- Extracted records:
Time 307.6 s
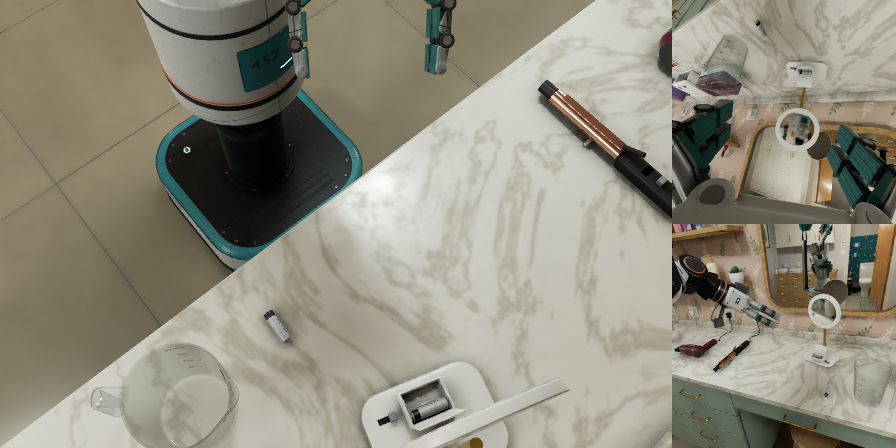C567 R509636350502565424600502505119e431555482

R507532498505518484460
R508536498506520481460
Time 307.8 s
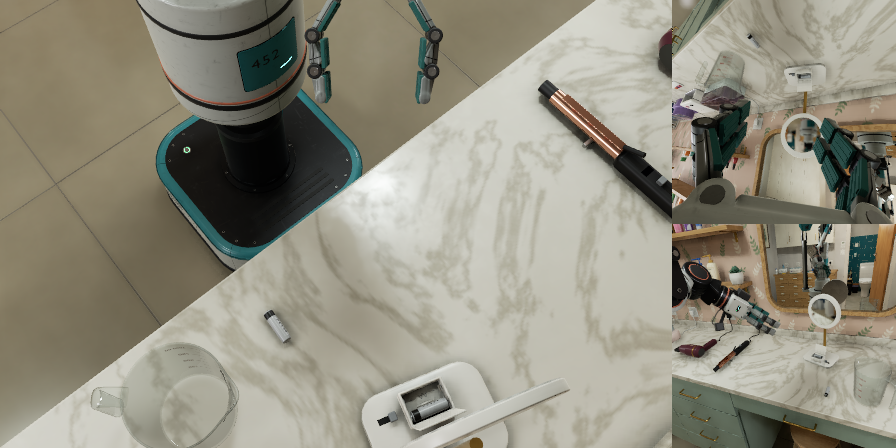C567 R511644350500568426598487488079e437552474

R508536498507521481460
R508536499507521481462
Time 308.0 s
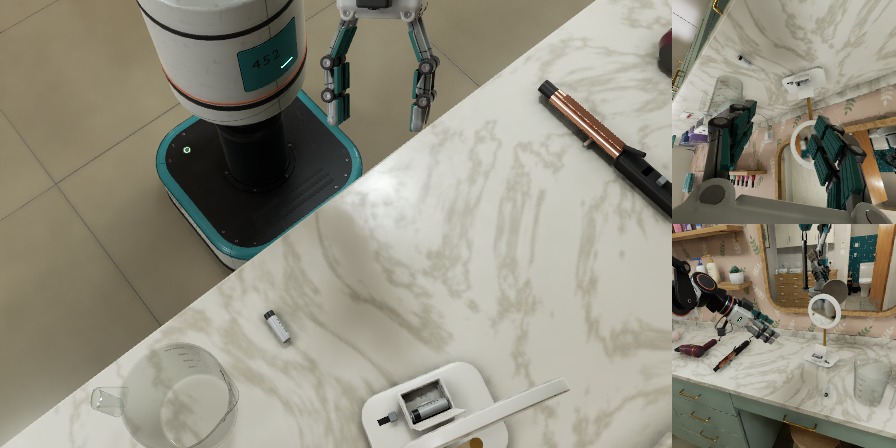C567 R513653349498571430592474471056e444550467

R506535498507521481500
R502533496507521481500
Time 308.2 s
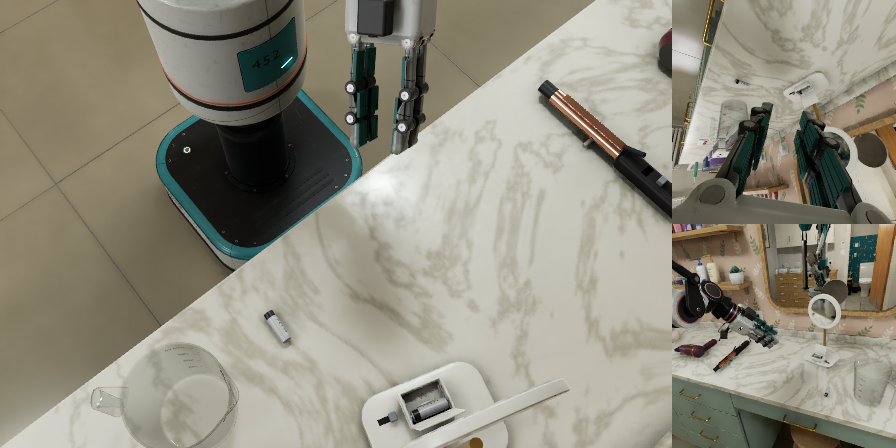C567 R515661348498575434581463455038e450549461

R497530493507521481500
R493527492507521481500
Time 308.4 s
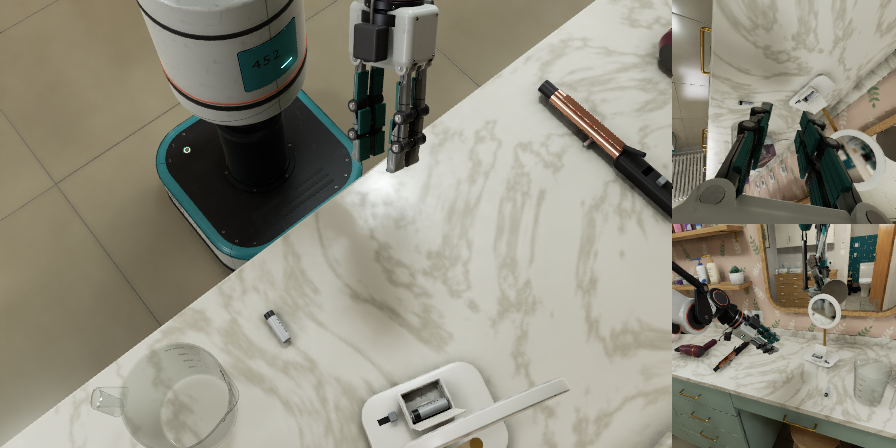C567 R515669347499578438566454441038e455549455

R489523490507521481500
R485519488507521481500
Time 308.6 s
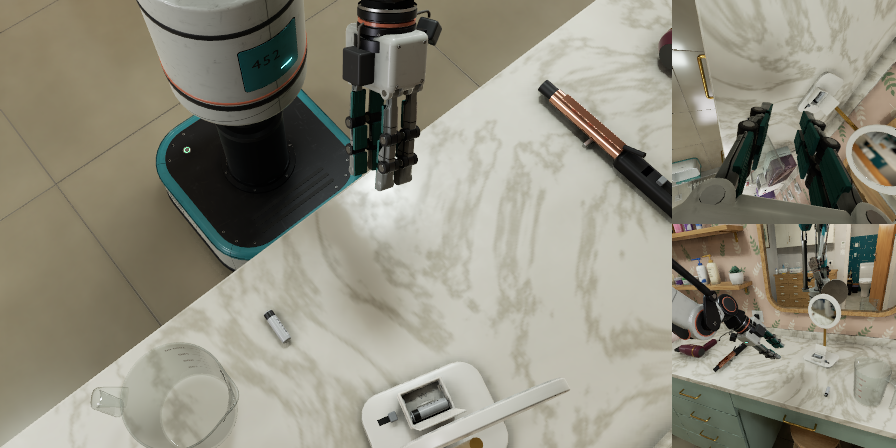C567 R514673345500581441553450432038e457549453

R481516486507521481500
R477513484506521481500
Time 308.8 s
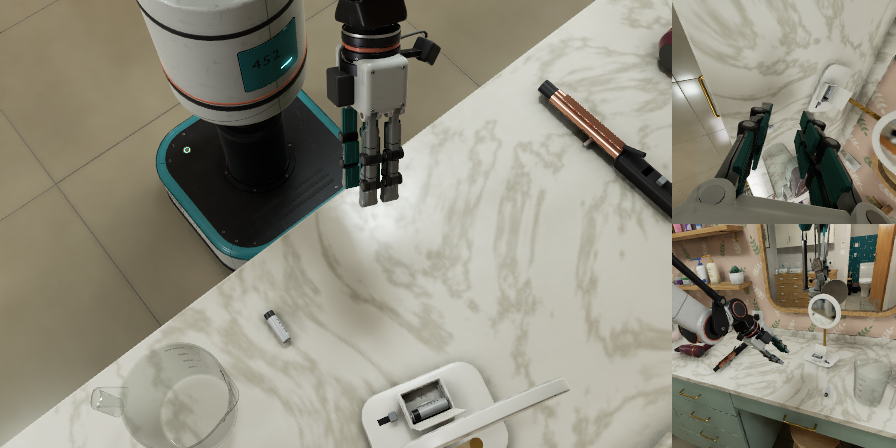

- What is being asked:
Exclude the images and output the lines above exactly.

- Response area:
Time 307.6 s
C567 R509636350502565424600502505119e431555482

R507532498505518484460
R508536498506520481460
Time 307.8 s
C567 R511644350500568426598487488079e437552474

R508536498507521481460
R508536499507521481462
Time 308.0 s
C567 R513653349498571430592474471056e444550467

R506535498507521481500
R502533496507521481500
Time 308.2 s
C567 R515661348498575434581463455038e450549461

R497530493507521481500
R493527492507521481500
Time 308.4 s
C567 R515669347499578438566454441038e455549455

R489523490507521481500
R485519488507521481500
Time 308.6 s
C567 R514673345500581441553450432038e457549453

R481516486507521481500
R477513484506521481500
Time 308.8 s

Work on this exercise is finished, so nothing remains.